Just then the telephone rang.
“I’ll answer it,” Bob said.
“This you, Bob?”
It was his father’s voice which came over the wire.
“Yes.”
“Well a telegram has just come for you from Rex Dale. It says, ‘Meet me Skowhegan, 10.30 to-morrow.’”
“That’s funny. I thought he was going to sail for Europe in a few days. That’s what he said in his last letter.”
“I know, but something must have changed his plans. Everything all right up there?”
“It is now but we had a bit of a mess yesterday.” And he told his father about the accident.

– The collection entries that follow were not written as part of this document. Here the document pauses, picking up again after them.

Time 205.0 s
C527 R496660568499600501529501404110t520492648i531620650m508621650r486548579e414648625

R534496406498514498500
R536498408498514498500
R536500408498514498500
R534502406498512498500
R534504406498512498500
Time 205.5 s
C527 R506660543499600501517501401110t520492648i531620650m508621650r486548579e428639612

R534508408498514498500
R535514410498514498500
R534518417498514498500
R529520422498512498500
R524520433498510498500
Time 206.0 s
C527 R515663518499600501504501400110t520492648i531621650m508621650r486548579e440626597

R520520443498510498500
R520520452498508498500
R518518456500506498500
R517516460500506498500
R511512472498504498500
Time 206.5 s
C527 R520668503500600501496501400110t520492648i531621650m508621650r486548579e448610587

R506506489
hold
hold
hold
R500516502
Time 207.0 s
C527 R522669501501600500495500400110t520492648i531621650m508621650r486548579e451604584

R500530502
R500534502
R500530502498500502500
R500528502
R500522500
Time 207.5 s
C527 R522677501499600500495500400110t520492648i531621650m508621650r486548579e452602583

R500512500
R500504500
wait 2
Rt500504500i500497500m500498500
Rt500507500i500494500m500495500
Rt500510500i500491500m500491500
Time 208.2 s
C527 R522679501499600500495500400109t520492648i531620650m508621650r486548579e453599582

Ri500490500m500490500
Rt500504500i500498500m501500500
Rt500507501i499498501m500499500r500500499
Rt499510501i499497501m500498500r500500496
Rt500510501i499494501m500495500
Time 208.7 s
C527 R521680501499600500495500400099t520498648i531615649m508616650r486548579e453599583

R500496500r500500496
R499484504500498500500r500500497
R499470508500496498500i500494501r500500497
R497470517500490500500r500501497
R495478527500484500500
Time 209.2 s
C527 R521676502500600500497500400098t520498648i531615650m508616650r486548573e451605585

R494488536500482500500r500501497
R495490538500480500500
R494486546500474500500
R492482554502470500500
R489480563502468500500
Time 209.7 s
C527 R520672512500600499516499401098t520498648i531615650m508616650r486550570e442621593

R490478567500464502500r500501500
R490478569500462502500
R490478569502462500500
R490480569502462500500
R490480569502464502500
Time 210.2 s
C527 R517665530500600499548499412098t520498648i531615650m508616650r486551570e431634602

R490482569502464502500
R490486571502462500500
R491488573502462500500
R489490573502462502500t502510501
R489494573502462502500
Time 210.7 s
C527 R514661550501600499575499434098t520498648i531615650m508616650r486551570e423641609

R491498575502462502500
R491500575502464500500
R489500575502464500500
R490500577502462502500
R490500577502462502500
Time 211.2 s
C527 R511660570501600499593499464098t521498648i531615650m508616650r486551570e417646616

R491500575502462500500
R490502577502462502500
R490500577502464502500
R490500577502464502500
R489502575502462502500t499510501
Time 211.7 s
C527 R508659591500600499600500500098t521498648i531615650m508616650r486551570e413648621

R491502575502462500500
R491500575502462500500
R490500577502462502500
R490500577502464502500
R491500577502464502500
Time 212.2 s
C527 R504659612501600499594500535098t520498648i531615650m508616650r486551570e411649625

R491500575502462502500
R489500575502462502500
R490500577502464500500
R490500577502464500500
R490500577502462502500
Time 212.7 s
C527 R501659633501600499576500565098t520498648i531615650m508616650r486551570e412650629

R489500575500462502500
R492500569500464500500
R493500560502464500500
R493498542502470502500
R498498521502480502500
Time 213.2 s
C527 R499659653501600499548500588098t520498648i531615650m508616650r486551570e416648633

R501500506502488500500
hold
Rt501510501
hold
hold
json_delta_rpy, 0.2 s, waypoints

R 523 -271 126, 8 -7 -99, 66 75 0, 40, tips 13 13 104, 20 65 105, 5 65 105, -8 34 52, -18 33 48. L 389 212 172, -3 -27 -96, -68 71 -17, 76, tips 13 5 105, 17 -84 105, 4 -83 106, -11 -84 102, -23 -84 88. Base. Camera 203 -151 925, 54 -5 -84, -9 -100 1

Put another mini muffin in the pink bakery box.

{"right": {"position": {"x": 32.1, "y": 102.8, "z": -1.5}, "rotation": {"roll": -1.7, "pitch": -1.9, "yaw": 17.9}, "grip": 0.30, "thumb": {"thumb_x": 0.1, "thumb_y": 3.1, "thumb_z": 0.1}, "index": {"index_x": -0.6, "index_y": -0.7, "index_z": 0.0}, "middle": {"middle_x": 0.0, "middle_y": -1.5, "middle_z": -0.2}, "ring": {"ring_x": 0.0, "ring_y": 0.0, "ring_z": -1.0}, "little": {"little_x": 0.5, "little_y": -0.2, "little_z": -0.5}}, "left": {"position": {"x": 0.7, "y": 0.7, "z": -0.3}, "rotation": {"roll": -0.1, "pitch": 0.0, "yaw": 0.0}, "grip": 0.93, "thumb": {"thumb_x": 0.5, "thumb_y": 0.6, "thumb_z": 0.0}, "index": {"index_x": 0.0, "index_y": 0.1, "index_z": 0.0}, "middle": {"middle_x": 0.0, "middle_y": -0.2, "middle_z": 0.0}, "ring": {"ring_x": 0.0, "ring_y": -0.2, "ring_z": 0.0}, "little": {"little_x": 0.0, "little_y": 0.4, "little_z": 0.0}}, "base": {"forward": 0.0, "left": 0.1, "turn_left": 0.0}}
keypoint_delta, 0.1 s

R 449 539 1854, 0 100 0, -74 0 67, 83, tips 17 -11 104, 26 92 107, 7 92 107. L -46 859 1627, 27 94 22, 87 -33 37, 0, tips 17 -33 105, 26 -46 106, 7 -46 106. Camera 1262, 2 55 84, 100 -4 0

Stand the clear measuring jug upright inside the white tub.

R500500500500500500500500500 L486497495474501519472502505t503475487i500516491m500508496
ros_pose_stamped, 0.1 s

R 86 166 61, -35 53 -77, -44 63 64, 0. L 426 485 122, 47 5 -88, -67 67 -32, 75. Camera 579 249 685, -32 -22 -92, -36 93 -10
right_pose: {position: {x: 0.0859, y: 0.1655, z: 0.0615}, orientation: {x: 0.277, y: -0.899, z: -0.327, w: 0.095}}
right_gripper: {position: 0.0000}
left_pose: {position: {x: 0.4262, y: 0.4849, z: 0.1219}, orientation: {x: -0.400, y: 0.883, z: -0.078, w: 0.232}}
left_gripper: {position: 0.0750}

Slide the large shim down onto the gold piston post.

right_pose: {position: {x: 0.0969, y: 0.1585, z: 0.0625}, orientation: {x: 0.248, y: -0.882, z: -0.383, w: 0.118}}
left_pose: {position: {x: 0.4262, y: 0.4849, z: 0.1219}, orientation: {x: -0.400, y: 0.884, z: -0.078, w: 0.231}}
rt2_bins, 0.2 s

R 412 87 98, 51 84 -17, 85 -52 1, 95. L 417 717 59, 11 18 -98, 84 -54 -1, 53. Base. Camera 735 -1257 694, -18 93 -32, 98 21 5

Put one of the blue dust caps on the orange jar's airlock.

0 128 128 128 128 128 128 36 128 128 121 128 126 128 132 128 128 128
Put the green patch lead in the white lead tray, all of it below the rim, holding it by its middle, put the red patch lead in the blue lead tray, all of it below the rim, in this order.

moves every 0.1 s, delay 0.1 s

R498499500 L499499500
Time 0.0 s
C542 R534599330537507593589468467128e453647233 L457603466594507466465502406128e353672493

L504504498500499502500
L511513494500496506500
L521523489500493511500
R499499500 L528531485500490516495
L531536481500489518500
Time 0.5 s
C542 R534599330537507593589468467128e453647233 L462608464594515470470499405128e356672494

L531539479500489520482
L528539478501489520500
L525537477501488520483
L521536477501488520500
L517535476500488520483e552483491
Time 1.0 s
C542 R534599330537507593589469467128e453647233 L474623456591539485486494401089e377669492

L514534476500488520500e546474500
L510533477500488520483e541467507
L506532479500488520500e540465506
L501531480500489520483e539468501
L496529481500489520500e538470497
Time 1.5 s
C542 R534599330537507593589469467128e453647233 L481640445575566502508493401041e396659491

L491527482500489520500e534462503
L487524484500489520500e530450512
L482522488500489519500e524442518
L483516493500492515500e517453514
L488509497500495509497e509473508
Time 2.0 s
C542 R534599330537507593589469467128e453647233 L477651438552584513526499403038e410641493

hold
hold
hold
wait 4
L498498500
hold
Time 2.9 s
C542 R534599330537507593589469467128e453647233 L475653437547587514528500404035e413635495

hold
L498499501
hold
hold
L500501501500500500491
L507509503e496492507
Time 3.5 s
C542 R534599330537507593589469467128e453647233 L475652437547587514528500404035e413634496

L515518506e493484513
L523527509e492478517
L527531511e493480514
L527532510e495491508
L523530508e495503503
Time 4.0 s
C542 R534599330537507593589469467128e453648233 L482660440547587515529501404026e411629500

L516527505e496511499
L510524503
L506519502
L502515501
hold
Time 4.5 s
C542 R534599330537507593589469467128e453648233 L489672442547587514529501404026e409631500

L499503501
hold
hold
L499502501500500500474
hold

“Good boy,” Mr. Golden almost shouted as Bob told him how Jack had saved his life. “I often wonder what will happen to you boys next.”
“It’s all right so long as we land on our feet,” Bob laughed.
“If only you always do,” Mr. Golden sighed. “Really, Bob, I sometimes think I’d better put you two in a glass case and set a watch over you. Then I’d know that you were safe.”
“Who was it?” Jack asked as his brother joined him down on the wharf where he had gone to replace the barrels.
“It was Father. A telegram just came from Rex saying to meet him to-morrow at 10.30.”
“Wonder what’s up. I thought he was going abroad.”
“So did I but it seems that we were wrong.”
“Well, I’ll be mighty glad to see him again.”
“You bet.”
Rex Dale, the son of a prominent business man of Philadelphia, was a few years older than Bob. The boys had met him while at The Fortress, a military college which they both attended, under circumstances already related in a previous volume, and a strong friendship existed between them.
“Must be something mighty important,” Jack declared as they returned to the cottage, “to make him give up that trip.”
“Mebby he’s only postponed it.”
“Mebby, but I reckon we won’t know till to-morrow.”
CHAPTER III.
THE LEGEND OF THE UMSASKIS.
The boys were at the station the next morning when the train from Boston pulled in.
“There he is,” Jack shouted as he caught sight of his friend as he stood bag in hand on the car platform.
Another moment and the three were shaking hands heartily together.
“It’s a treat for sore eyes to see you again,” Jack declared.
“And I’m mighty glad to see you.”
“Well, let’s get over to the house and you can tell us all about it,” Bob said.
Their car was waiting at the station platform and it was only a few minutes’ ride to their home, so in less than twenty minutes from the time the train had pulled in they were sitting on the porch listening to Rex’s story.